5.1. Modelling Data
Modelling data should share the same pipelines across models and live environments.
This ensures consistency across projects, prevents small differences creeping in, and reduces the risk of a model working in development but breaking in production.
Data should ideally be productionised so that it updates automatically, making modelling-ready datasets always available to analysts without repeated manual effort.
Data Preparation Consistency
- Single Source of Truth – transformations (e.g. driver age, NCD years, claims history) should be defined once and reused everywhere.
- Versioning – datasets used for model training should be versioned to ensure reproducibility of results.
Handling Categorical Variables
- One Hot Encoding (OHE) – expands categorical fields into multiple binary columns. Works well for low-cardinality variables (e.g. fuel type).
- Index Encoding – assigns each level an integer. required for some model libraries, but less interpretable.
- High-Cardinality Fields – features like postcodes or makes/models of vehicles may require grouping, target encoding, or embeddings to avoid exploding dimensionality.
Incremental Loading
Rather than running scripts to create batches of data for modelling, consider creating a single table for modelling data that updates incrementally. For modelling, the data can just be filtered by date range.

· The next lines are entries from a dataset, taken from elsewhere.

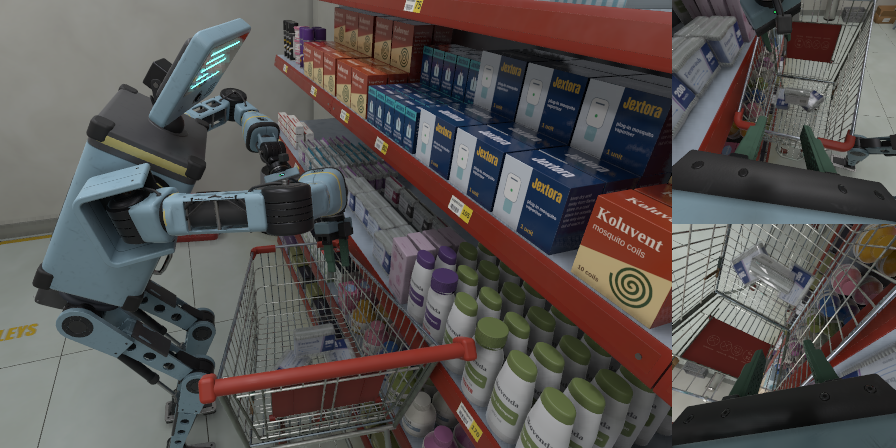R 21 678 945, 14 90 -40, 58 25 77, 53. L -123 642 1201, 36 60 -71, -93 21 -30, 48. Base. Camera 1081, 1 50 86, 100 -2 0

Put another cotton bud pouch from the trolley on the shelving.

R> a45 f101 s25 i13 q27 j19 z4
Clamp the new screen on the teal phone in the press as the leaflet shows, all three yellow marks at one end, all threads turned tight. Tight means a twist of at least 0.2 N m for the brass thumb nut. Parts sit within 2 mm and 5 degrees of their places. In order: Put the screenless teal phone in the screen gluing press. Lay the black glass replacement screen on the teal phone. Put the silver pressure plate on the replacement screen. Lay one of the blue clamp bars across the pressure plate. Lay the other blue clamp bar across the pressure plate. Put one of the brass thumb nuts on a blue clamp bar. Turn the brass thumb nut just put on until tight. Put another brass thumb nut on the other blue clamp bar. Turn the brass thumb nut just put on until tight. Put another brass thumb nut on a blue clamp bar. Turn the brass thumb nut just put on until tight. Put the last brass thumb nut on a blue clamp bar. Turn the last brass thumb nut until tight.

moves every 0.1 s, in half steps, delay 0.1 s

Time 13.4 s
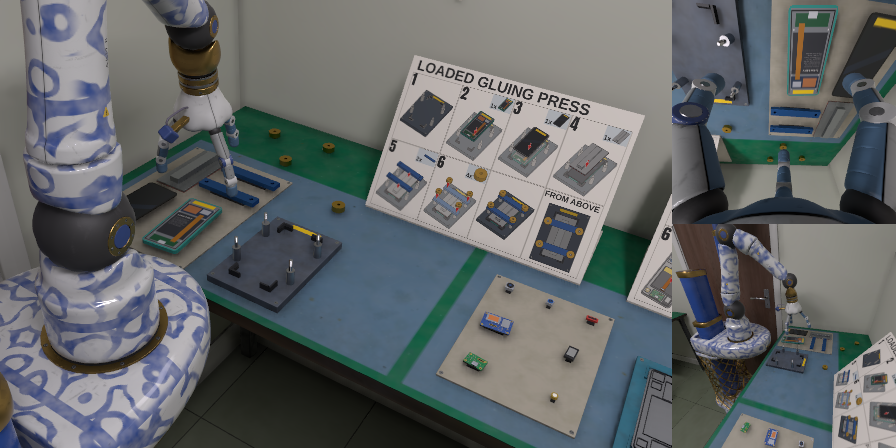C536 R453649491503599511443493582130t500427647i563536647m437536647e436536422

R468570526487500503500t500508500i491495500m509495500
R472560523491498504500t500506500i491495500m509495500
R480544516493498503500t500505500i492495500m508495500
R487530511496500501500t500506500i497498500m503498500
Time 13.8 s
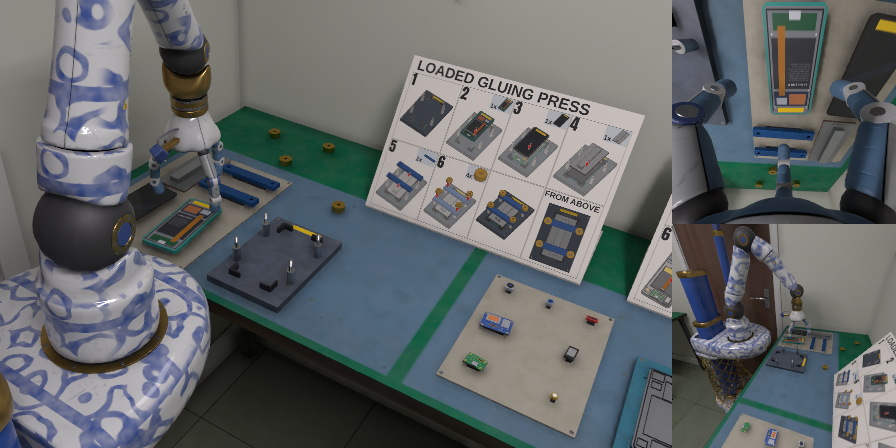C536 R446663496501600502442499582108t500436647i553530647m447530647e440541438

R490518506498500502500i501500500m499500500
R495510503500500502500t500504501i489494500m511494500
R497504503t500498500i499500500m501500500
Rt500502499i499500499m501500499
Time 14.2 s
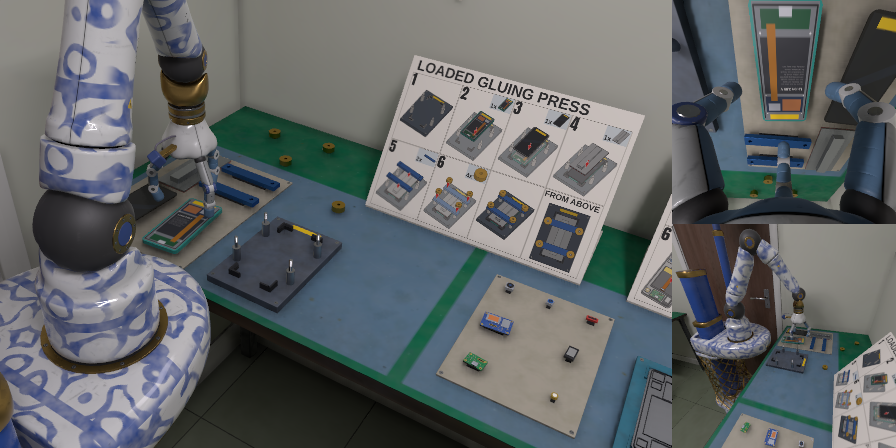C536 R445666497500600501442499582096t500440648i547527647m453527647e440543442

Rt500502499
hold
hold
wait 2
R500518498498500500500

- Use incremental loading, where only new or updated records (e.g. new quotes, policies, claims) are processed
- Store checkpoints to track the last successful load
- Useful for keeping modelling datasets aligned with production data without overloading systems
Data Quality and Validation
Before modelling, datasets should go through automated checks:
- Completeness – are all required fields populated?
- Consistency – do transformations produce the same outputs each time?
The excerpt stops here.